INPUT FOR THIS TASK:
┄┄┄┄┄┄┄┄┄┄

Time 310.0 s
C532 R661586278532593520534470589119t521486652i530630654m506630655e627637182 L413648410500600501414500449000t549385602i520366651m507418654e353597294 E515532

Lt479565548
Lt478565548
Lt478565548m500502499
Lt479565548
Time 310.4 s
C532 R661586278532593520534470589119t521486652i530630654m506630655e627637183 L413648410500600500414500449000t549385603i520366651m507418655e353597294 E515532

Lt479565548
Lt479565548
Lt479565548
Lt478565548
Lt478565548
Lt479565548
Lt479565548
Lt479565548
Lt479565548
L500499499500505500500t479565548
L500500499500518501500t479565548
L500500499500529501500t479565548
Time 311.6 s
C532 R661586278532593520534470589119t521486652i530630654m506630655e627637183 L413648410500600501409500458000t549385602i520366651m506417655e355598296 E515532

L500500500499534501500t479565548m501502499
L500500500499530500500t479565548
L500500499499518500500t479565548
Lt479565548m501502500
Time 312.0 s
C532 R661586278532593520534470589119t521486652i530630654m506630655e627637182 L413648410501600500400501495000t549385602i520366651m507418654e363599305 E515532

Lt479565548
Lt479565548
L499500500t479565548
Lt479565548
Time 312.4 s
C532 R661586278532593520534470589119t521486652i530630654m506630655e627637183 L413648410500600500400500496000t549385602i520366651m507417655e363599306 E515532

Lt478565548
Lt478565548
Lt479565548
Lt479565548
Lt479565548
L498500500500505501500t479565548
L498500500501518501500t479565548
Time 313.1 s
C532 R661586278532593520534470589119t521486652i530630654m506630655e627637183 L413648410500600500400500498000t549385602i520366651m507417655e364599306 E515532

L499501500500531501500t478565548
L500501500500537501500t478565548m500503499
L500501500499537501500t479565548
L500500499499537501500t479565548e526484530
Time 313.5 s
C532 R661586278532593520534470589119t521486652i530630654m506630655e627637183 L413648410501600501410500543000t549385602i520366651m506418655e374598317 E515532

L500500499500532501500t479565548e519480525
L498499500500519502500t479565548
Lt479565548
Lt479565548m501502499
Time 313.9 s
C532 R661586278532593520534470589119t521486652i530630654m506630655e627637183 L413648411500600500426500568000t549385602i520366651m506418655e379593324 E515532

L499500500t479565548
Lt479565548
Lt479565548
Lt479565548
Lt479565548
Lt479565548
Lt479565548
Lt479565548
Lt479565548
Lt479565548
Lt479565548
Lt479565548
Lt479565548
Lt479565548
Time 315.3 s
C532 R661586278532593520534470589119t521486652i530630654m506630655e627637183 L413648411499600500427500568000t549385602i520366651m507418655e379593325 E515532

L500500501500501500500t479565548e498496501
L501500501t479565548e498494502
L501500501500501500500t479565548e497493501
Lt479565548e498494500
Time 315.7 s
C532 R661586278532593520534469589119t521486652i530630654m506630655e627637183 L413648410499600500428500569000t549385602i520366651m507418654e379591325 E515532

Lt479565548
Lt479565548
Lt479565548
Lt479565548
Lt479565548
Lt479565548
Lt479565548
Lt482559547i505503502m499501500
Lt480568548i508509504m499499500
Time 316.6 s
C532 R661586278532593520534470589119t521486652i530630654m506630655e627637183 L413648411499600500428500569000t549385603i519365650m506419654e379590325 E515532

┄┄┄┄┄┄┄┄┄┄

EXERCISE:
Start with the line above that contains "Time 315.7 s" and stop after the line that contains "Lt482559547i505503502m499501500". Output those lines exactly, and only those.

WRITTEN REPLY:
Time 315.7 s
C532 R661586278532593520534469589119t521486652i530630654m506630655e627637183 L413648410499600500428500569000t549385602i520366651m507418654e379591325 E515532

Lt479565548
Lt479565548
Lt479565548
Lt479565548
Lt479565548
Lt479565548
Lt479565548
Lt482559547i505503502m499501500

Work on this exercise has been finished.